La proposición buscar el sentido de la vida, es una proposición malévola que interesa sobremanera a los dirigentes religiosos, al señor obispo de Córdoba, por ejemplo, gran inventor de bulos, entre otras cosas, a los miembros de la Conferencia Episcopal y a personas en general que viven no por la religión, sino de la religión. 
Nacida de un farragoso azar, en lo que hoy parecen estar de acuerdo la mayoría de los científicos, la vida no tiene, no puede tener sentido alguno. Sencillamente es. Y punto. Surgida, además, en un medio hostil, en el que los individuos nacen y mueren, porque aquello mismo que los alimenta es lo que los mata, su único objetivo es mantenerse trasmitiéndose de unos seres a otros, adaptándose y evolucionando. La pregunta, pues, ¿de dónde venimos? queda contestada de este modo. La respuesta a la pregunta ¿qué hacemos aquí?, no es otra sino la de transmitir nuestros genes, esto es, transmitir la vida, cosa que hacemos todos los seres vivientes incluidos los humanos, ese y no otro es nuestro principal y único objetivo, todo lo demás es accesorio y, desde luego, innecesario para la vida. La pregunta que al día de hoy sigue sin respuesta es ¿adónde vamos? Pero ni debemos inquietarnos ni, mucho menos, atender a la respuesta que sostienen los representantes y vividores religiosos, porque no tienen prueba alguna de esa respuesta. No debemos inquietarnos, porque lo más probable es que no vayamos a ningún sitio. En cualquier caso, dejemos a la ciencia que siga investigando, pues será de ella de quien nos llegue la respuesta correcta, si es que realmente existe.
El sentido de la vida no lo vamos a encontrar nunca, aunque busquemos y busquemos, mucho menos en esa infernal brutalidad que representa la guerra, donde lo que se desatan realmente son los peores instintos de la especie humana, alojados en el cerebro reptiliano que seguimos poseyendo. Y no lo vamos a encontrar porque, como ya he dicho y repito, la vida carece por completo de sentido, no tiene lógica ni fundamento.
Otra cosa absolutamente distinta es darle un sentido a nuestra vida.
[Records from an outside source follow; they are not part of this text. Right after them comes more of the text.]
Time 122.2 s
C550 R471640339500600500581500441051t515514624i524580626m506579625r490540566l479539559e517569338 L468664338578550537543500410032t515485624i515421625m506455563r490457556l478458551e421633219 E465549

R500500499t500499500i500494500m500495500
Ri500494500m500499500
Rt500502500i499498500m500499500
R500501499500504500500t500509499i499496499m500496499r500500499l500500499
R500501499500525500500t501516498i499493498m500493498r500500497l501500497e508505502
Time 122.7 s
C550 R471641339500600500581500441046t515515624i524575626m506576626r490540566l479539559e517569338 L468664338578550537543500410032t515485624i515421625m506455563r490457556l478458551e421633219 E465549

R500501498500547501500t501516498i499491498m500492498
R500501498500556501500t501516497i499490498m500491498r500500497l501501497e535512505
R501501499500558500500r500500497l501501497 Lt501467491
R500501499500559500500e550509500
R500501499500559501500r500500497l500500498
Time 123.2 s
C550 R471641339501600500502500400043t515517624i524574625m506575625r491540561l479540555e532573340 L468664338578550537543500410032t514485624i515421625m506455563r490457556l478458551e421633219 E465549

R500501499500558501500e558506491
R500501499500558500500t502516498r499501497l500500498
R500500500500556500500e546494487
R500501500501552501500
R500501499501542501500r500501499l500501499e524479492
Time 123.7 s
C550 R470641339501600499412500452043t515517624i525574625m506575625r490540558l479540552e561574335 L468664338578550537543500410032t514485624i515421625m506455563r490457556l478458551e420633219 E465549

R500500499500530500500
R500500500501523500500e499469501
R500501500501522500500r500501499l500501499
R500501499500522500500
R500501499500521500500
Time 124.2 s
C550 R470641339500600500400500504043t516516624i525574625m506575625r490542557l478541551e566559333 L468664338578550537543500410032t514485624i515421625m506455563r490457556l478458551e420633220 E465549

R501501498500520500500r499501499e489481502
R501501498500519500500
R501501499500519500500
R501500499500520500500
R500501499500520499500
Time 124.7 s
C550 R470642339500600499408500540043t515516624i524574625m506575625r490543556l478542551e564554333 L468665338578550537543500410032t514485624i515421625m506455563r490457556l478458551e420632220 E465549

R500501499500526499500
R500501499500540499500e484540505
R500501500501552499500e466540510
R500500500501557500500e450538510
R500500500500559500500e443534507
Todos los animales, incluidos los superiores, se limitan a vivir y a luchar por su supervivencia. Dotado a lo largo de la evolución de la capacidad de pensar en sí mismo y en su entorno, únicamente el animal humano, siempre insatisfecho, puede, si no es capaz de limitarse tranquilamente a vivir, darle un sentido a su vida, cualquiera, el que le parezca mejor, material o espiritual, eso carece de importancia, lo importante es que ese sentido será único y personal, cada persona tendrá el suyo propio, porque lo contrario, tratar de imponer a los demás el sentido que yo le doy a mi vida sería caer precisamente en la misma dictadura mental y uniformista  que pretenden los vividores de la religión.